Commodities & Related Industry Performance
After three straight weekly gains, it is not surprising stock markets suffered losses last week. It still remains to be seen whether we have started a sustainable rally; how the S&P 500 moves relative to its 200 day moving average may shed light on the near term direction for U.S. stocks. It has spent most of the year below it.
While many broad stock indexes are still down for the year, there are a few industries with gains. Many of the current leading industries (mining, energy, machinery, transportation) have some exposure to the price of raw materials. One of the current challenges for portfolio managers is the influence of commodity prices on many of these industries and the additional risk created if they are combined in a portfolio.

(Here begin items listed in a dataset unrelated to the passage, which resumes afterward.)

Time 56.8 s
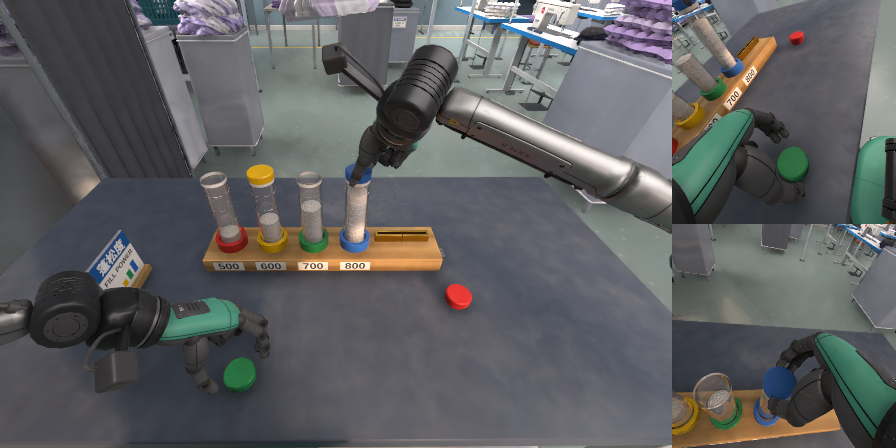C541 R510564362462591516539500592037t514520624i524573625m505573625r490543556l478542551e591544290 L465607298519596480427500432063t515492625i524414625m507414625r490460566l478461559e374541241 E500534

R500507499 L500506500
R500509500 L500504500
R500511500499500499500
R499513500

One industry that has done well since the start of the year is precious and industrial metals. For example, steel (SLX) is up 21%. You can access many of these markets individually or several of them through one investment in the SPDR S&P Metals and Mining ETF (XME). XME also includes a small amount of exposure to coal (KOL), which is also performing well in the current market. If world demand from emerging countries for raw materials continues, these industries are likely to do well. XME is an easy way to start a broad position in a portfolio with the potential to add DBB, DBP, GDX, or SLX for more specific exposure. There are many other choices as well. Make sure you understand whether your investment is an Exchange Traded Fund or Exchange Traded Note for the different risk factors associated. Also, check with your accountant regarding tax exposure; there are specific tax characteristics to take into consideration. There is also risk if the global economy slows, reducing demand for commodities, causing prices for metal and mining companies to decline.

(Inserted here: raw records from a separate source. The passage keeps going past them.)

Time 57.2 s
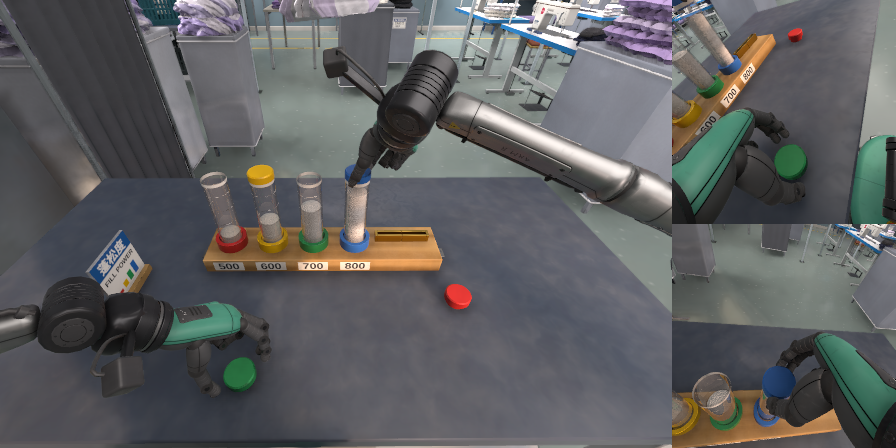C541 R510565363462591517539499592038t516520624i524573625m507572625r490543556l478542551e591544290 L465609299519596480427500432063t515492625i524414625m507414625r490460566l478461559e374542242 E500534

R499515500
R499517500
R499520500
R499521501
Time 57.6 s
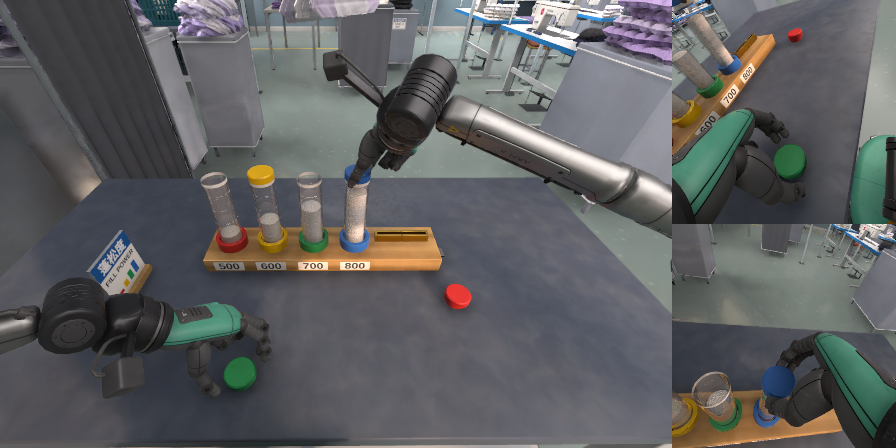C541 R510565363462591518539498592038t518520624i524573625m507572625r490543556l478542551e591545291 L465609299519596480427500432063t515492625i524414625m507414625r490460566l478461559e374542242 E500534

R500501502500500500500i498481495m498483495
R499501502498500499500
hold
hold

With political instability in several oil producing nations on the rise, many people are wondering where the price of oil is headed. Investors Business Daily just published an Oil and Gas Exploration and Production industry review that touched on the wide ranging views by companies and oil experts. The article listed prices as low as $65 a barrel to as high as $200, with many smaller producers using $75 as their yardstick. If you own a broad commodity index like DBC or DJP, you already have exposure to the price of crude oil, which is closely tied to the performance of Oil and Gas Exploration and Production companies. For industry specific exposure take a look at XOP. Owning both a broad commodity index and XOP may expose your portfolio to additional risk related to price sensitivity to crude oil. While political instability can change quickly, many experts agree, remaining oil and gas reserves are becoming more difficult to find and develop. Increasing demand in places like China and India, and some resource-bearing nations moving to take control of their assets, is shifting power. In short, operating complexities have increased for the industry. There is also risk a global recession could dampen demand and lead to excess supply.